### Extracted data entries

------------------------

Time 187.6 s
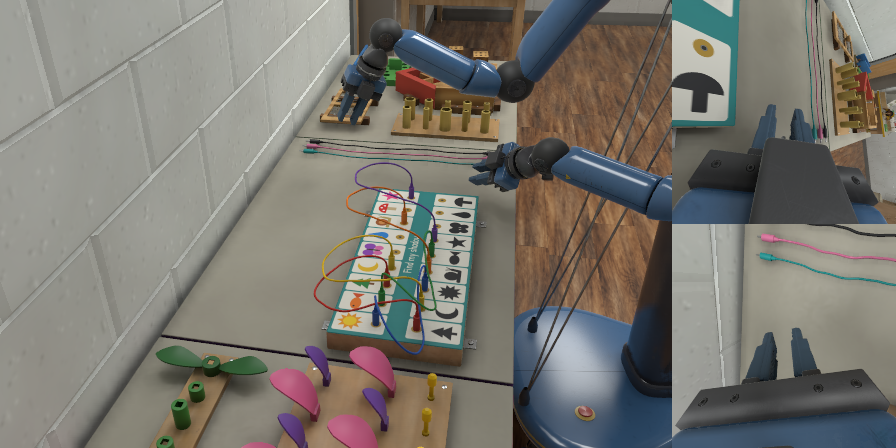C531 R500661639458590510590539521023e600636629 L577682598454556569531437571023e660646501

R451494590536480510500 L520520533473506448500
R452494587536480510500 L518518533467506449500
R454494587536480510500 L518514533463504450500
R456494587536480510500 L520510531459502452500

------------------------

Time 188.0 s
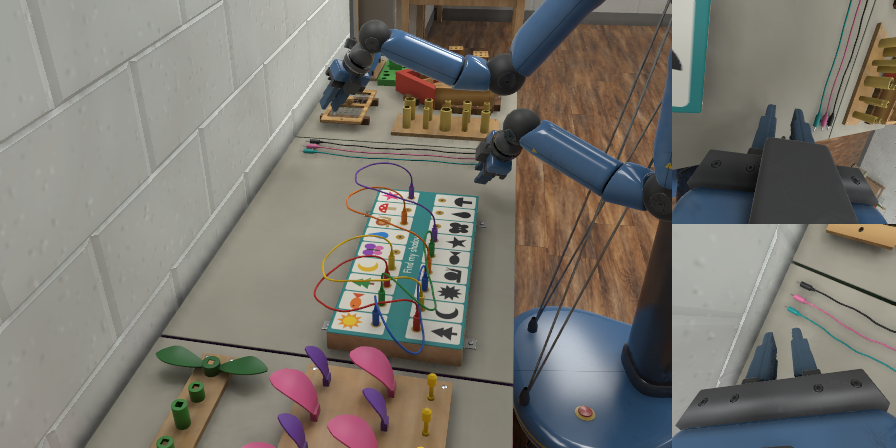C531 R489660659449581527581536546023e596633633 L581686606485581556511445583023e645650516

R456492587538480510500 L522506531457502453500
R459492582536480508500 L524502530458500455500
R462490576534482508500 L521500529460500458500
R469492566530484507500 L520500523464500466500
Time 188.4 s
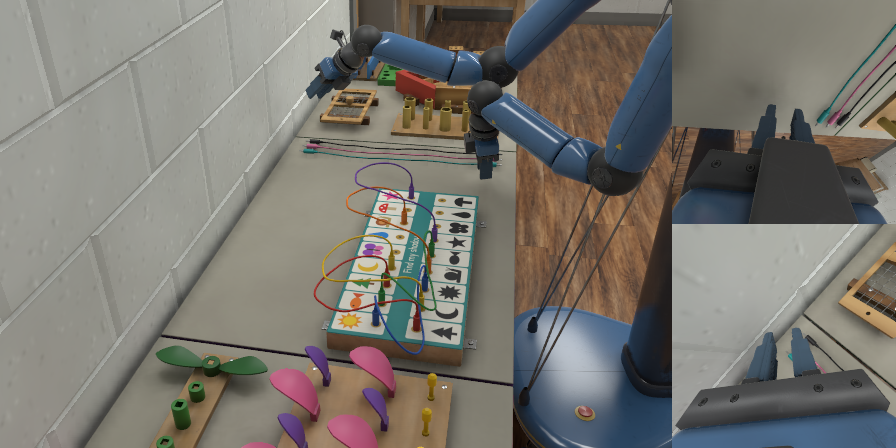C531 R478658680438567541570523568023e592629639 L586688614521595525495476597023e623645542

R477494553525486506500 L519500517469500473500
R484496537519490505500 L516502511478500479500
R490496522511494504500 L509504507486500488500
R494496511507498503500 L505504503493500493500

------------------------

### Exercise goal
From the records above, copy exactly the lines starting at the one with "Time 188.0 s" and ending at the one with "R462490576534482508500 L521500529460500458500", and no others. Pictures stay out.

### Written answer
Time 188.0 s
C531 R489660659449581527581536546023e596633633 L581686606485581556511445583023e645650516

R456492587538480510500 L522506531457502453500
R459492582536480508500 L524502530458500455500
R462490576534482508500 L521500529460500458500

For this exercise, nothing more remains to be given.